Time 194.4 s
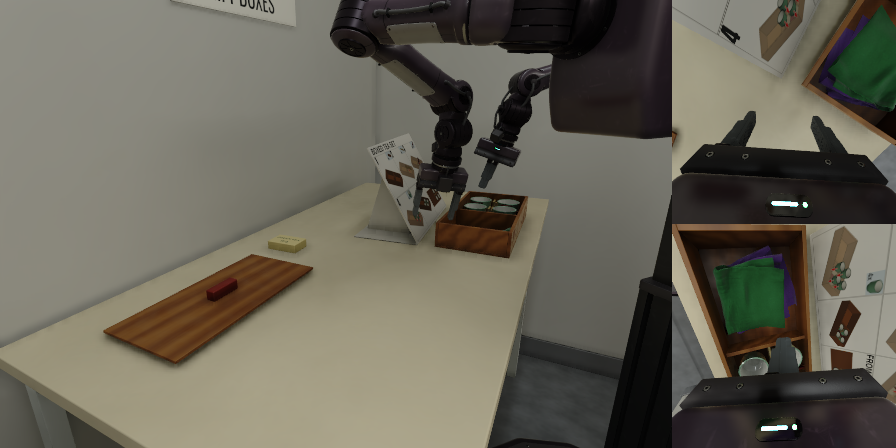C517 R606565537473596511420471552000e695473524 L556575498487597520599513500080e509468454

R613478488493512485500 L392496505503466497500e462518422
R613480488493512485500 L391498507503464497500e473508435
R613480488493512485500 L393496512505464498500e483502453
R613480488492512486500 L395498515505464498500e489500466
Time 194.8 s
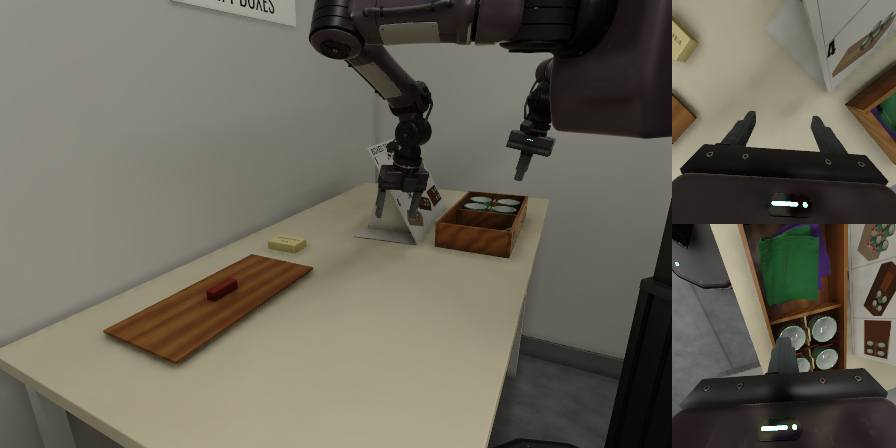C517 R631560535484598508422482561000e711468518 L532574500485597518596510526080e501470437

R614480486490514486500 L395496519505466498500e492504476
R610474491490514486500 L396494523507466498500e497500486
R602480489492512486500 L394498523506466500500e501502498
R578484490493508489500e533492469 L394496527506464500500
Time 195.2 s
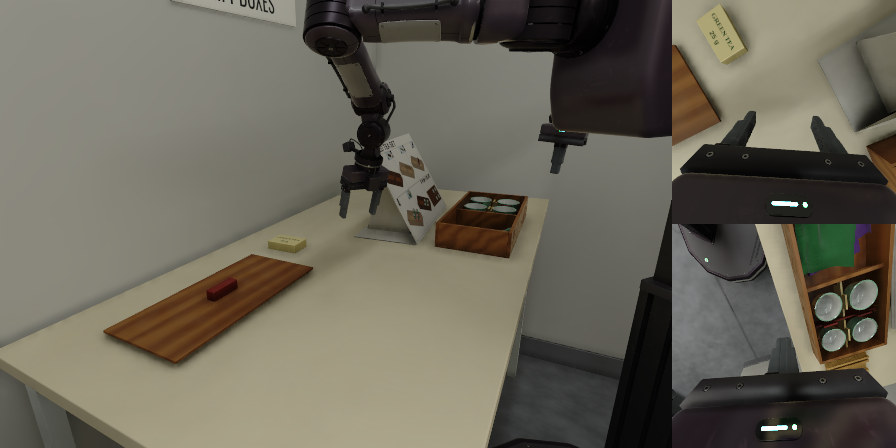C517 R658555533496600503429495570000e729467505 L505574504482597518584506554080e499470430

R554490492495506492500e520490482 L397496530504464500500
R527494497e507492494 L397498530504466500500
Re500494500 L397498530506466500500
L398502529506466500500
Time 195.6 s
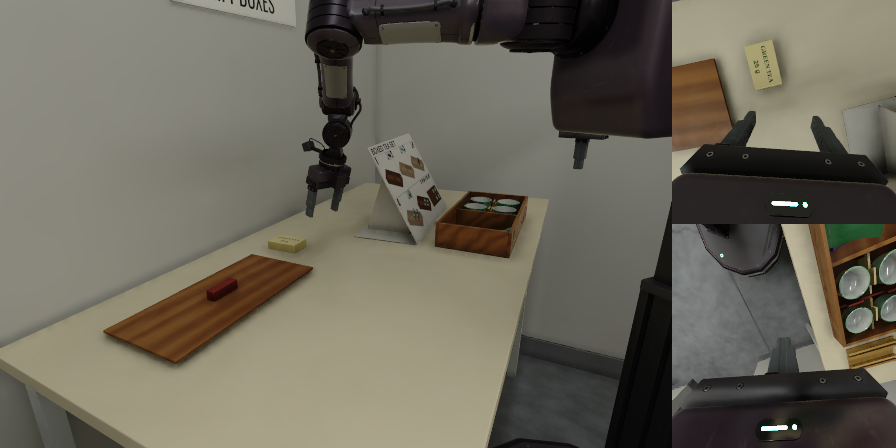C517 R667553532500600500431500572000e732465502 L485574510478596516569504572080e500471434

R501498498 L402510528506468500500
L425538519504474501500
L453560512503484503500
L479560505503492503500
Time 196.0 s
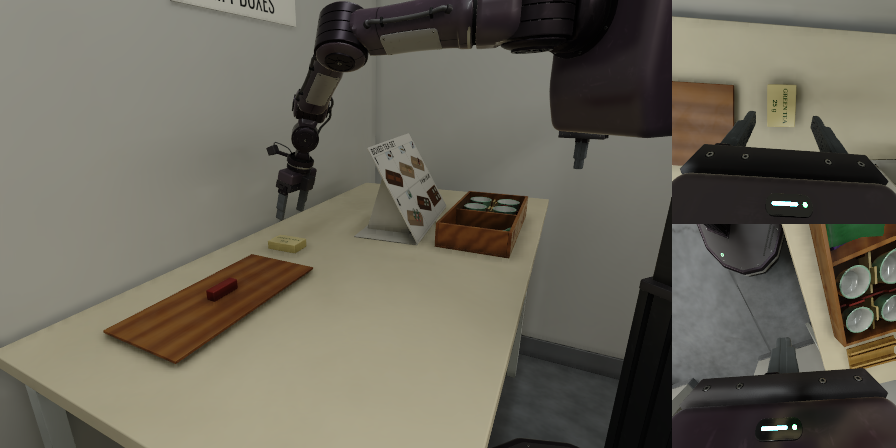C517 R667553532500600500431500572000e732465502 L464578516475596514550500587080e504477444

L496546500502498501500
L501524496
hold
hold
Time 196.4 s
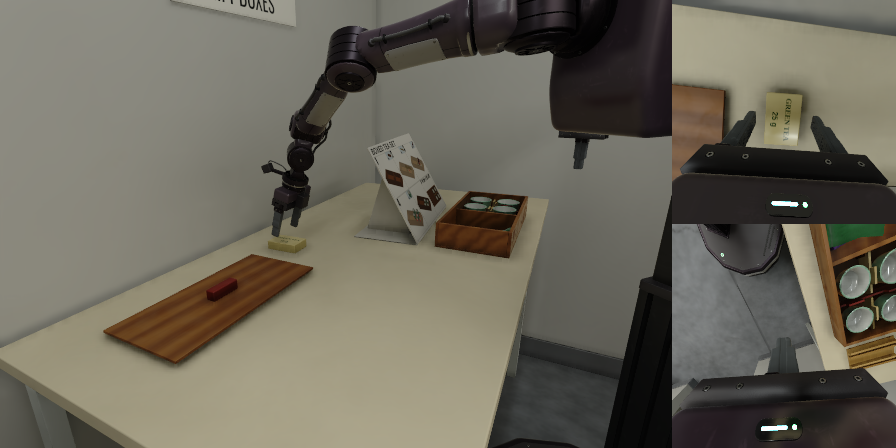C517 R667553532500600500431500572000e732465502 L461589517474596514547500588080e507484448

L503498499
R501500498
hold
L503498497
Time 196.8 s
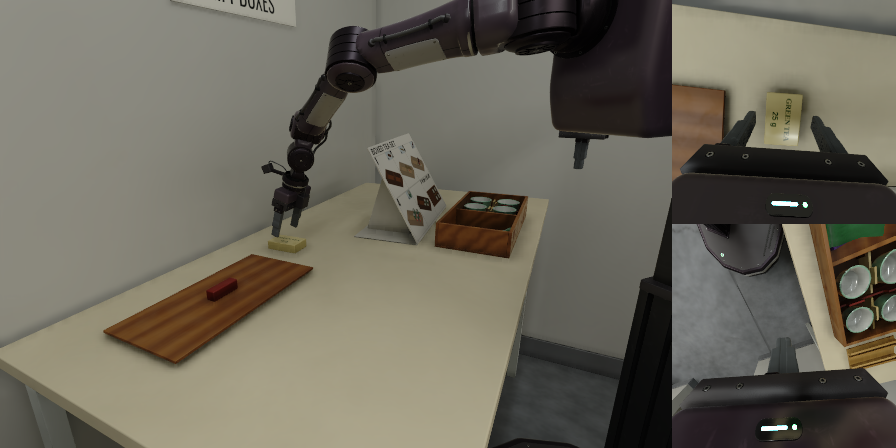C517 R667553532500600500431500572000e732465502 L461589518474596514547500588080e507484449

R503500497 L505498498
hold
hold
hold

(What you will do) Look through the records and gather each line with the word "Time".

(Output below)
Time 194.4 s
Time 194.8 s
Time 195.2 s
Time 195.6 s
Time 196.0 s
Time 196.4 s
Time 196.8 s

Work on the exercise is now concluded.